Для работы в кратере у меня была всего одна неделя. Ежедневно я находил кого-нибудь из семейства Ясона на месте отдыха или встречал на охоте — каждый охотился самостоятельно, но в пределах участка Ясона. И хотя я еще несколько раз наблюдал, как родители и дети отдыхают вместе, Руфуса с ними я никогда не видел. Не случилось ли с ним чего? Может быть, он навсегда бросил свою семью? Остальные не расставались по-прежнему. Однажды мимо прошла пара чужих шакалов — очень близко от места отдыха. Ясон сразу же заметил их и бросился в ту сторону, оскалив зубы и ощетинившись. Во время драки с самцом подоспели остальные четверо и помогли ему прогнать чужаков за пределы своей территории.
В последний вечер я нашел на месте встречи только Синду. Когда солнце село, она вскочила и побежала рысцой, иногда приостанавливаясь, чтобы изловить насекомое. У границы гнездового участка семьи Ясона она улеглась, свернувшись и закрыв глаза, как будто собиралась соснуть. Через несколько минут она открыла глаза и огляделась. Внезапно она вся напряглась, и, проследив за ее взглядом, я увидел, что с юга к ней подходит другой шакал, самец, и шерсть у него стоит дыбом. Но Синда продолжала лежать, прижав уши и повернув морду в сторону пришельца.
Он приближался потихоньку, а затем стал обходить Синду, сужая и сужая круги. Через несколько секунд его шерсть улеглась, он быстро подошел к ней и обнюхал ее круп. Синда не шевелилась. Тогда чужак отошел, но только на десять метров, и улегся. Последние полчаса перед наступлением темноты я провел около них. Самец то и дело поднимал голову и бросал на Синду быстрые взгляды; она лежала, свернувшись, и притворялась, что спит. А когда он не смотрел на нее, украдкой подглядывала.

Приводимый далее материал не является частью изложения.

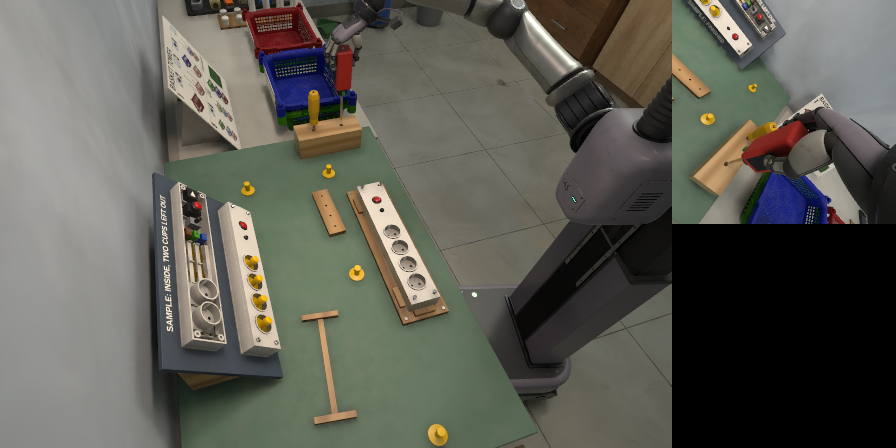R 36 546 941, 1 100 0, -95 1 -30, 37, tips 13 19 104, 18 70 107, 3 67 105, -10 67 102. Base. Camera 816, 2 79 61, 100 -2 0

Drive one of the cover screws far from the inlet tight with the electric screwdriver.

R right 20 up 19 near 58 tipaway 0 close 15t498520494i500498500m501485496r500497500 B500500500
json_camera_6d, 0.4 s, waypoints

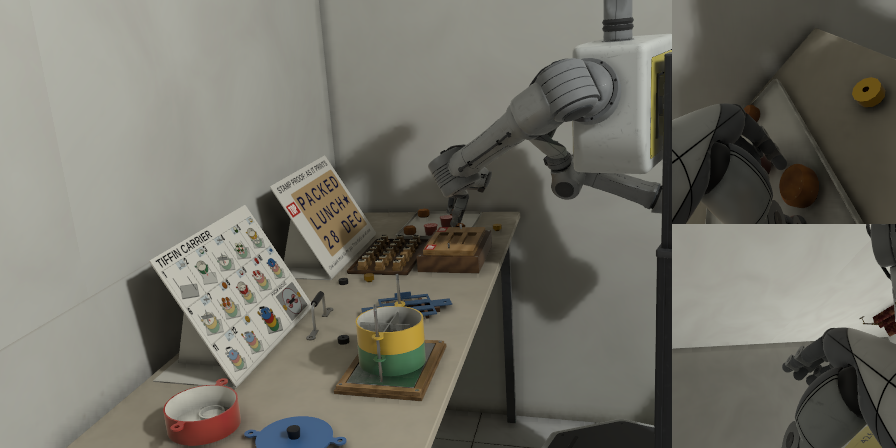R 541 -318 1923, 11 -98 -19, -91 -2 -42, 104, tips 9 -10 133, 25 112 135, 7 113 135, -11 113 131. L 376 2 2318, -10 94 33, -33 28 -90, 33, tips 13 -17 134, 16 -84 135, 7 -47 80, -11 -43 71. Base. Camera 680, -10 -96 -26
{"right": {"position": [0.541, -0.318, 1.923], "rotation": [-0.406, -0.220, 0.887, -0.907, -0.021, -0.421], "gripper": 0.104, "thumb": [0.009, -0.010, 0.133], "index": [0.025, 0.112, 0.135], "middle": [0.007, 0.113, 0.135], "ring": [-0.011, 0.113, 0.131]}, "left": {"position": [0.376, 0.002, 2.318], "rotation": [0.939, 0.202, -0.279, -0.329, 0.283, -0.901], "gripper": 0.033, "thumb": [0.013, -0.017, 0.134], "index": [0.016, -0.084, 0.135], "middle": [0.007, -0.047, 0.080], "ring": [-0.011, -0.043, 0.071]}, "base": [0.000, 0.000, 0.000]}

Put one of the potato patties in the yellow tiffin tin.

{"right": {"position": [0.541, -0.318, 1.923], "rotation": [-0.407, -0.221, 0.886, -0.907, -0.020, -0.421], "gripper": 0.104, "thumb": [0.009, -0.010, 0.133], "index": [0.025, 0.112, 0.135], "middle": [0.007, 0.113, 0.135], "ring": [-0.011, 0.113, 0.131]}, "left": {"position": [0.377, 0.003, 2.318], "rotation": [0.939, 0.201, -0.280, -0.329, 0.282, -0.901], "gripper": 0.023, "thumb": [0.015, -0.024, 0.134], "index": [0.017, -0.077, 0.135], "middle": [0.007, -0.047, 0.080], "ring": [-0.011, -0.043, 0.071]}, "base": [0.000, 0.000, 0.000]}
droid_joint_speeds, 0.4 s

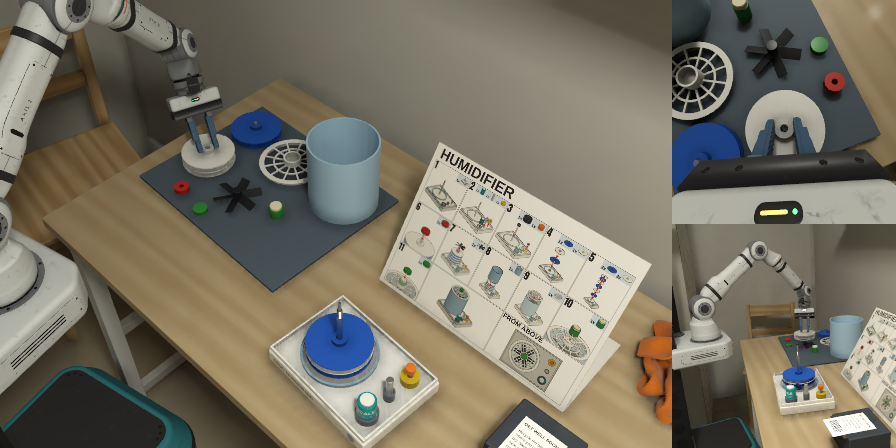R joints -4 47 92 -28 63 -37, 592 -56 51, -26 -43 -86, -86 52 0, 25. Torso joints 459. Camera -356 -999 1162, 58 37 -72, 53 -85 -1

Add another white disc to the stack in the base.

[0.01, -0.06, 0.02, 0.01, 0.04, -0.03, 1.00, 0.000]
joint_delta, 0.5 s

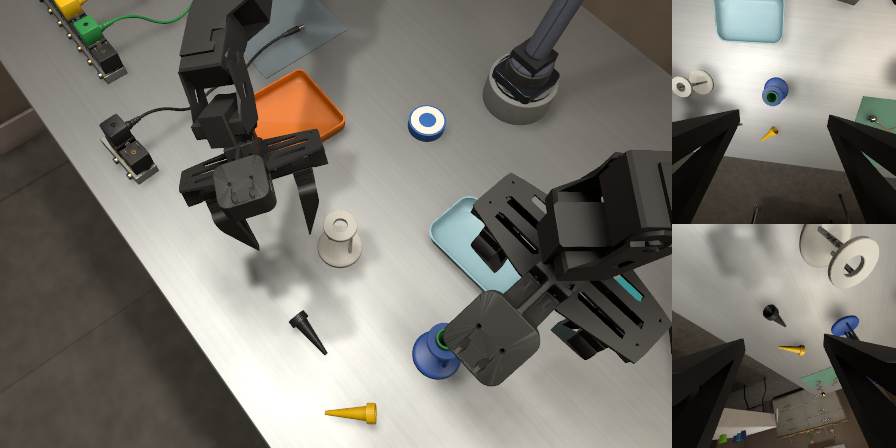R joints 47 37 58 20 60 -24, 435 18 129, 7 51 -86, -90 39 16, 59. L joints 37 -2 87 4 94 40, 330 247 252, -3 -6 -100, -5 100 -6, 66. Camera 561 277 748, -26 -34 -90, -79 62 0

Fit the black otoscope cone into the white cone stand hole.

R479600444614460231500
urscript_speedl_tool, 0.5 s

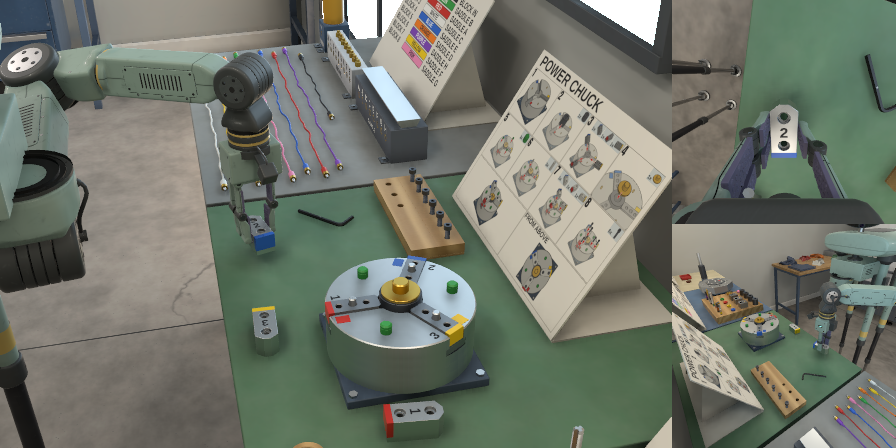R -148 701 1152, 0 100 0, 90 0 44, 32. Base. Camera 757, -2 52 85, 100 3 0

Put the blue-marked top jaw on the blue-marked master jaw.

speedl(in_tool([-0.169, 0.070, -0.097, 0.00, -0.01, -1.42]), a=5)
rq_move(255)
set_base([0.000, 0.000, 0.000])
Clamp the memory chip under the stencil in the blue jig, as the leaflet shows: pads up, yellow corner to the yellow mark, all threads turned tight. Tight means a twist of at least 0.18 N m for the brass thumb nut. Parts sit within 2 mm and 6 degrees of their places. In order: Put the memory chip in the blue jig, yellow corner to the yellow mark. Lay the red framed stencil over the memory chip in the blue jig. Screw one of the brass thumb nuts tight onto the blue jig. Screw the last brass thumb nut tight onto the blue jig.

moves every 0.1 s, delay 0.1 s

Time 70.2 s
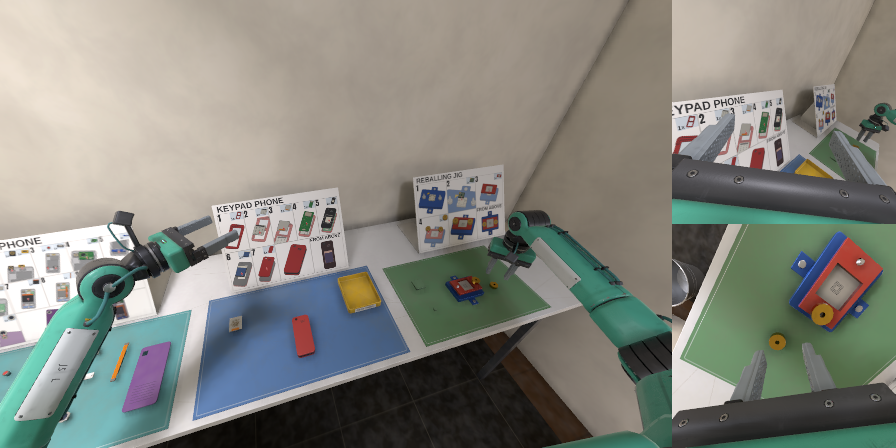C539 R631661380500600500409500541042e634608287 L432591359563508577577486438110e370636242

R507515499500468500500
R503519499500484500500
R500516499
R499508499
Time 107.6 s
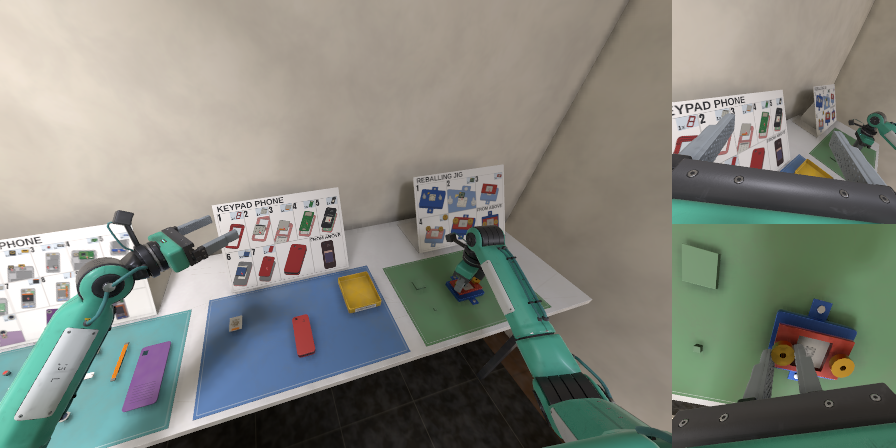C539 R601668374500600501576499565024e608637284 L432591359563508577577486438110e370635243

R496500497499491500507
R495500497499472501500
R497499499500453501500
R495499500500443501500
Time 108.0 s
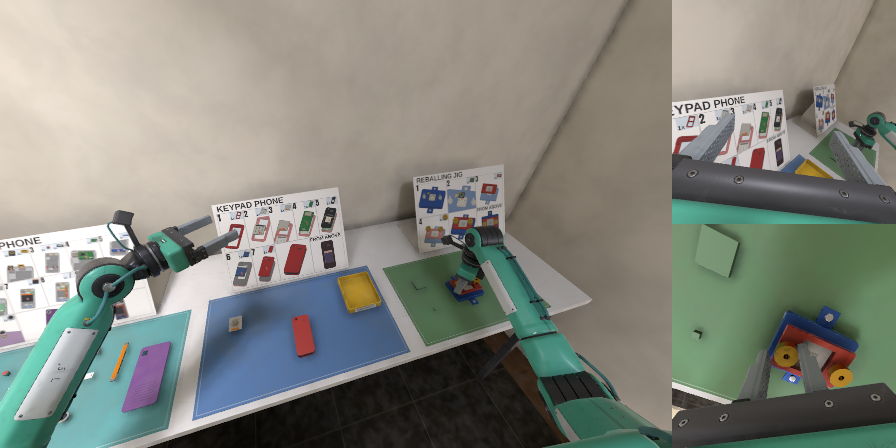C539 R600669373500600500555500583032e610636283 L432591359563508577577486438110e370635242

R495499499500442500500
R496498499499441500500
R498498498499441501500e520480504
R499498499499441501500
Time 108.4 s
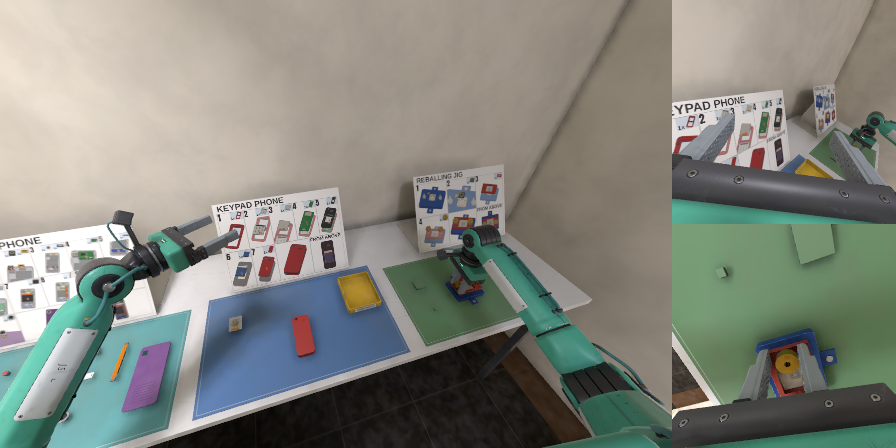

Ужасно обидно было уезжать на следующий день. Покидая кратер, я проехал по территории Ясона, но не видел ни Синды, ни шакала-самца, а до следующего визита прошло еще шесть месяцев. И сколько я ни обыскивал охотничьи угодья Ясона и прилегающие к ним участки, из всей семьи я встретил одну только Синду. Я находил ее на старом месте для встреч — и каждый раз рядом с ней отдыхал чужой самец. Собственно говоря, только для меня он был чужаком. Я не знал, тот ли это шакал, который начинал ухаживать за Синдой в последний раз, когда я видел ее, но это был красивый и сильный шакал, гораздо крупнее последыша Синды. Стоял ноябрь, и самец ухаживал за Синдой точно так же, как два года назад Ясон ухаживал за ее матерью.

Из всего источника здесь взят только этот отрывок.